Exercise: Show that the map ⊗ defined concretely as above is bilinear. Show also that it is universal - for any bilinear map w:U×V → W there is a linear map f so that f(⊗(v,w))=w(v,w).

Exercise: Show that the tensor is unique up to isomorphism. That is, if ⊗' is another universal bilinear map, then there is an isomorphism between ⊗' and ⊗.

Suppose F and G are linear maps on U and V. For the sake of simplicity, think of them as matrices. Consider the composite map ⊗( Fu, Gv ). It is a bilinear map so by universality there is a matrix H so that,

   H ⊗(u,v)  = ⊗( Fu, Gv ).
This defines the tensor product of matrices, H = F⊗G.

Given matrices F and G, the Kronecker product of F and G is formed by replacing each entry fi,j in F with the matrix fi,jG. Index the entries of a vector in w∈U⊗V so that basis vector ui⊗vj, has index n(i-1)+(j-1), where n is the dimension of V. With this indexing, the Kronecker product calculates the tensor product F⊗G.
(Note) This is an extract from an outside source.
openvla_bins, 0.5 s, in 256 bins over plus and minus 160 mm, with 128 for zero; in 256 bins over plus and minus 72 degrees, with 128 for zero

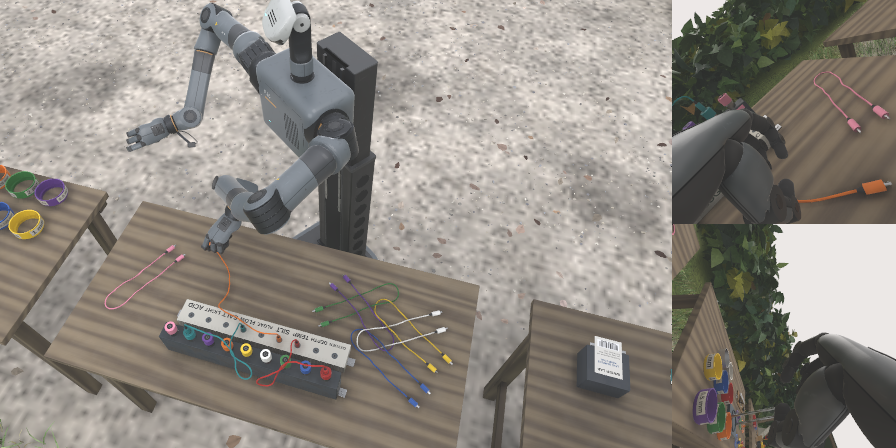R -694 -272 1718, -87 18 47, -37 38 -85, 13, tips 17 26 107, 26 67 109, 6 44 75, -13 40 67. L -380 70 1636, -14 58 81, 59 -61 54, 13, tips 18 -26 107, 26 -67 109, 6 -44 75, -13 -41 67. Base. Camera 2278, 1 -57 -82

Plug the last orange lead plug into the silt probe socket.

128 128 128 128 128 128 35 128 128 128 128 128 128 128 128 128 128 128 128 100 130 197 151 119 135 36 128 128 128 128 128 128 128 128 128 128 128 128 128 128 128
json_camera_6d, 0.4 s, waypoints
Exercise: Prove that the Kronecker product calculates the tensor product, with appropriate indexing of entries.

Quantum Gates

A system of n qubits is the space formed by the n-fold tensor product of the space of each qubit. Rather than write, say, |a⟩⊗|b⟩, where a and b are 0 or 1, we write |ab⟩. To return to our example of four qubits, the basis vectors for this 16 dimensional space are,

   |0000⟩, |0001⟩, |0010⟩, |0011⟩, ...
through all 16 combinations of four zero and ones. A general vector in the system is the superposition of these 16 basis states so that the sum of the squares of the weights is unity.

Let us return to the AND operator,

    AND(x,y,z) = (x,y,z+xy)
We write this as a matrix on C8. First, here is the action of the operator on the basis vectors,
    |000⟩ → |000⟩
    |001⟩ → |001⟩
    |010⟩ → |010⟩
    |011⟩ → |011⟩

    |100⟩ → |100⟩
    |101⟩ → |101⟩
    |110⟩ → |111⟩
    |111⟩ → |110⟩
Then we write down a matrix U which implements this mapping,
         | 1 0 0 0   0 0 0 0 |
         | 0 1 0 0   0 0 0 0 |
         | 0 0 1 0   0 0 0 0 |
         | 0 0 0 1   0 0 0 0 |
   AND = |                   |
         | 0 0 0 0   1 0 0 0 |
         | 0 0 0 0   0 1 0 0 |
         | 0 0 0 0   0 0 0 1 |
         | 0 0 0 0   0 0 1 0 |
This is the matrix for the quantum (reversible) AND gate.

In a system of n qubits, where we wish to apply AND to the last three, use the tensor product of AND and identity matrices. The result matrix U represents the operator I on the first n-3 spaces, and AND on the space of the last 3 qubits, hence,

   U = I ⊗ I ⊗ ... ⊗ I ⊗ AND
Each I is 2 by 2. The n-3 fold tensor of them is a 2(n-3) by 2(n-3) identity. Substitute in the AND matrix for each 1 entry, and an 8 by 8 zero matrix for each 0 entry.

Exercise: Demonstrate this with a small example. Either a 4 or 5 qubit system with AND applied to the last 3 qubits.

To operate on an arbitary three qubits out of the n, mentally we can consider swapping qubits until the three are in the last positions, applying U and then swapping them back. The details we leave to a good symbolic algebra package. To swap qubits, take the reverse identity,

     | 0 1 |
     | 1 0 |
which swaps two coefficients, and tensor it with and identity matrix, so that it swaps entire spaces,
     | 0 0 1 0 |
     | 0 0 0 1 |
     | 1 0 0 0 |
     | 0 1 0 0 |
( revI ⊗ I ). We then tensor this with identity matrices for the unaffected qubits to get the action on the n qubit space.